Microarchitecture

The basic idea behind Vondel's design is to follow some tips from the book Structured Computer Organization - Andrew S. Tanenbaum while implementing the ability to perform operations even if the main clock is in a non-edge level in order to reduce clock cycles.

The implementation of this design is provided by the uarch module.

Datapath structure

The way that a datapath is structured is not far from the usual three-bus design plus a IFU, the techniques involved a rather simple for now as you can see the diagram below:

Data path diagram

This implementation provides 24 registers in total: 5 memory registers, 3 system registers (to manage function calls and variables) and 16 general 16 general purpose registers (from R0 to R15).
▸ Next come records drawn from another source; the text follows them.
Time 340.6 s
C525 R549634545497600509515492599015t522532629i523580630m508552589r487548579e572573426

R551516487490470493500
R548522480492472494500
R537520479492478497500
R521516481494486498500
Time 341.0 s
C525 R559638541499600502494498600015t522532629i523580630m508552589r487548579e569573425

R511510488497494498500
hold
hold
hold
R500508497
The register list is as following:

  • Memory
    • MAR (Memory Address Register): 20 bits
    • MDR (Memory Data Register): 32 bits
    • PC (Program Counter): 20 bits
    • MBR (Memory Buffer Reader): 8 bits
    • MBR2 (Memory Buffer Reader 2): 16 bits
  • System
    • SP (Stack Pointer): 20 bits
    • LV (Local Variables): 20 bits
    • CPP (Constant Pool Pointer): 20 bits
  • General Purpose
    • R0: 32 bits
    • ...
    • R15: 32 bits

Each cycle the datapath is driven by a Microinstruction provided by the Control Store. For more info see the next chapter.

Data parallelism

For achieve data parallel processing we will use two datapaths with one ALU each, but the clock trigger of one is the opposite of the other, that is, ALU1 is falling-edge triggered and ALU2 is rising-edge triggered. Furthermore, the clock signal received in ALU2 is a function of the clock signal of ALU1.
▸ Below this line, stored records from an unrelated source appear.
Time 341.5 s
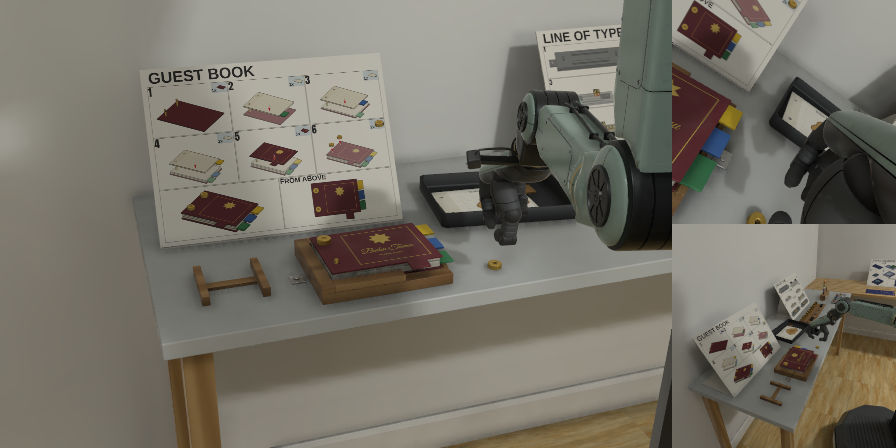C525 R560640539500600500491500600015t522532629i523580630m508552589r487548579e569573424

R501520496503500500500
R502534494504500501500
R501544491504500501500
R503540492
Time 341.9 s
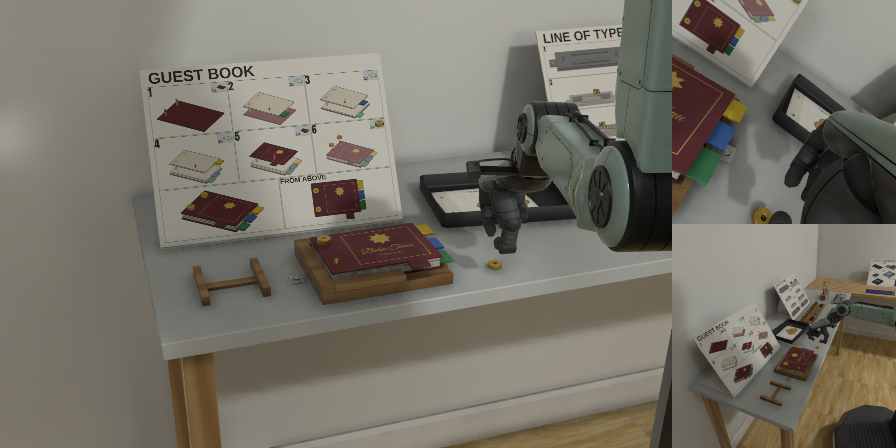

Let's say that ALU1 has a clock α1 and the delayed version of this signal is α1'. So the ALU2 must have a clock α2 = (α1 ∧ α1') plus a delay of δ1 as shown below:

Clock relation diagram

In other words, ALU1 will start its operation cycle on the falling-edge of α1 and end the operation on the rising-edge, while ALU2 will start its operation cycle on the rising-edge of α2 and end the operation on the falling-edge, taking advantage of the main clock (α1) even when it is at high level.
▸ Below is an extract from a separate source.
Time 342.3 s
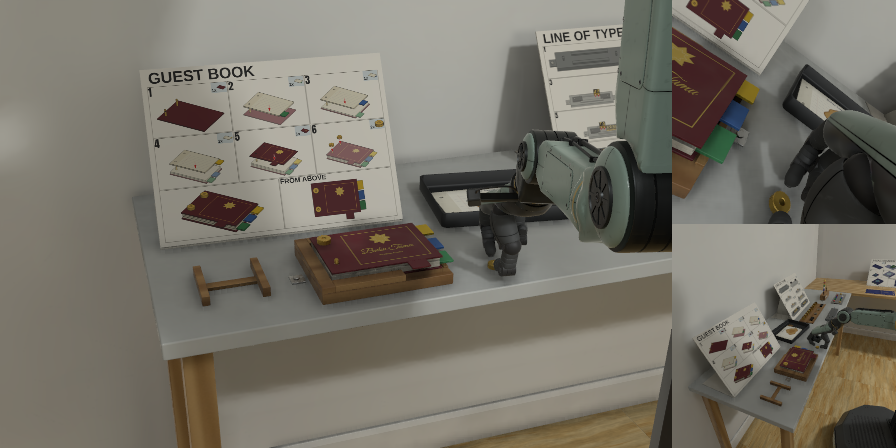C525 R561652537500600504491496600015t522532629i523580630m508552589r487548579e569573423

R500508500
The advantage of this method is that we can share the control store and all the registers without big cost in the Misconstruction size, external hardware components and additional logic steps that may cost some clock cycles. The way that the components are shared is shown below:

Shared components diagram

Those two datapaths will become a thread in a future design of this Microarchitecture that is planned to have two task parallel threads.